2. Leverage technology to improve productivity. Effective and strategic technology deployments accelerate operations optimization. Although it has been around for some time, interest in and availability of artificial intelligence tools present a new opportunity for health systems to augment and automate processes as a means of improving productivity and reducing administrative burdens. Yet, technology itself will not save healthcare. Rather, health systems should develop a framework for identifying and assessing which processes can benefit from automation or augmentation. Broad application of appropriate augmentation and automation can generate an estimated 3%-4% of cost savings.

3. Rethink and redeploy sites to align with changing care delivery and payment models. Care continues to shift out of traditional cost centers as less-invasive treatments develop, payor pressures intensify, and new technological developments enhance feasibility of care at home. Considering the factors, health systems should reframe how they currently deploy and plan for future brick-and-mortar locations. Three groups of sequential tactics can reshape the use and scale of physical care delivery sites: 1) shift care to the best, lowest cost site; 2) create focused centers of excellence where volume allows; 3) optimize bed mix and consolidate footprint based on new utilization trends. These three groups of tactics can generate an estimated 7-8% of savings.

4. Treat value-based care like a service line.

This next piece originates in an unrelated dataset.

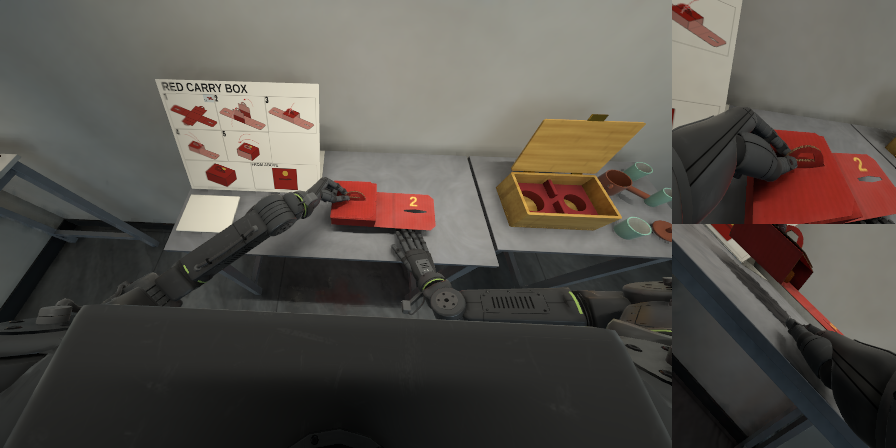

Executing against all the summarized cost transformation efforts is difficult, and given the variability of each system’s starting point, achieving the 15-20% savings target is uncertain. Health systems should close the remaining gap with movement towards value-based care and payment models. That means building a chassis around prevention and wellness. The goal should be to keep patients out of expensive inpatient settings. Designing care models and investing in the right capabilities enables systems to tap into highly valuable business. A system managing the care of 50,000 Medicare patients, generating $2,000 per member per year savings, produces $100 million in incremental revenue opportunities.

5. Refine the operating model to drive transformation. Regardless of a system's orientation towards fee for service or value-based care, the operating model must be designed to enable execution of all the new processes and care models defining cost transformation 2.0. Transformative ideas are only as good as their execution. Successful operating models apply a structured approach that allows for inclusive design of innovative solutions, swift implementation, constant monitoring, and opportunities to refine or redirect. Often overlooked, the structure that drives and monitors execution is just as important as the new processes and care models necessary for health system stability in the future.

The pandemic presented a once in a generation crisis requiring providers to quickly develop new capabilities, exercise efficient decision-making, and tighten operations to remain viable. Health systems now need to leverage the valuable lessons from this time to propel them through these four tranches of transformative work to achieve long-term sustainability. We will dig deeper into some of these areas throughout this series.